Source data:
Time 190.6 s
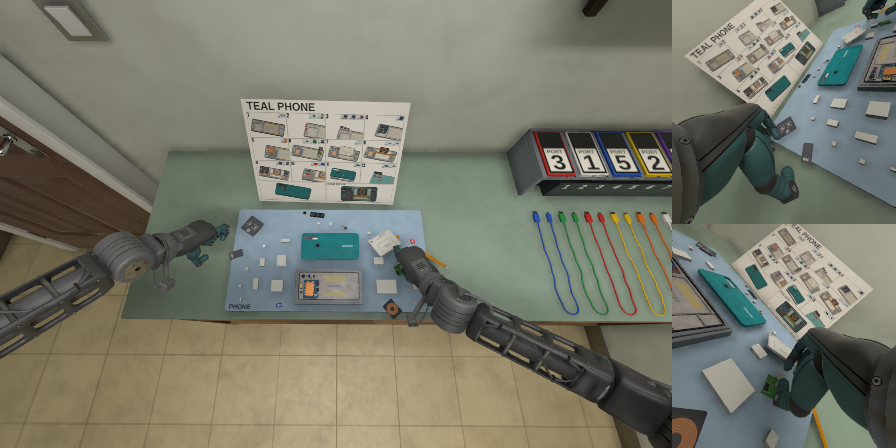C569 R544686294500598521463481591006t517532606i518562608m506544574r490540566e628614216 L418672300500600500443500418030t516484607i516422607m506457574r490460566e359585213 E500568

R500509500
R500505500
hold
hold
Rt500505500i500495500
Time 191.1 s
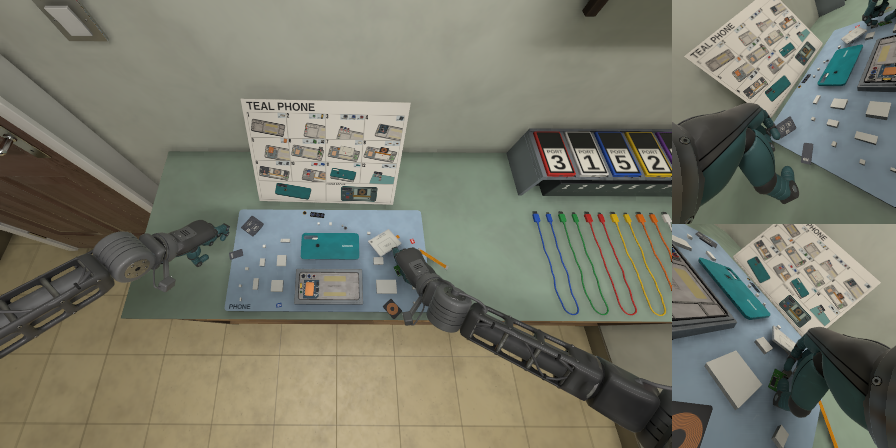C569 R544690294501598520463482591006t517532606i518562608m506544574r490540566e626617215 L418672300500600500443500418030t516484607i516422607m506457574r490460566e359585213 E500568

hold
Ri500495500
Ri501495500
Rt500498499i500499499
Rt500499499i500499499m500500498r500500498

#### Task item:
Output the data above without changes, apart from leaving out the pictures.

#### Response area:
Time 190.6 s
C569 R544686294500598521463481591006t517532606i518562608m506544574r490540566e628614216 L418672300500600500443500418030t516484607i516422607m506457574r490460566e359585213 E500568

R500509500
R500505500
hold
hold
Rt500505500i500495500
Time 191.1 s
C569 R544690294501598520463482591006t517532606i518562608m506544574r490540566e626617215 L418672300500600500443500418030t516484607i516422607m506457574r490460566e359585213 E500568

hold
Ri500495500
Ri501495500
Rt500498499i500499499
Rt500499499i500499499m500500498r500500498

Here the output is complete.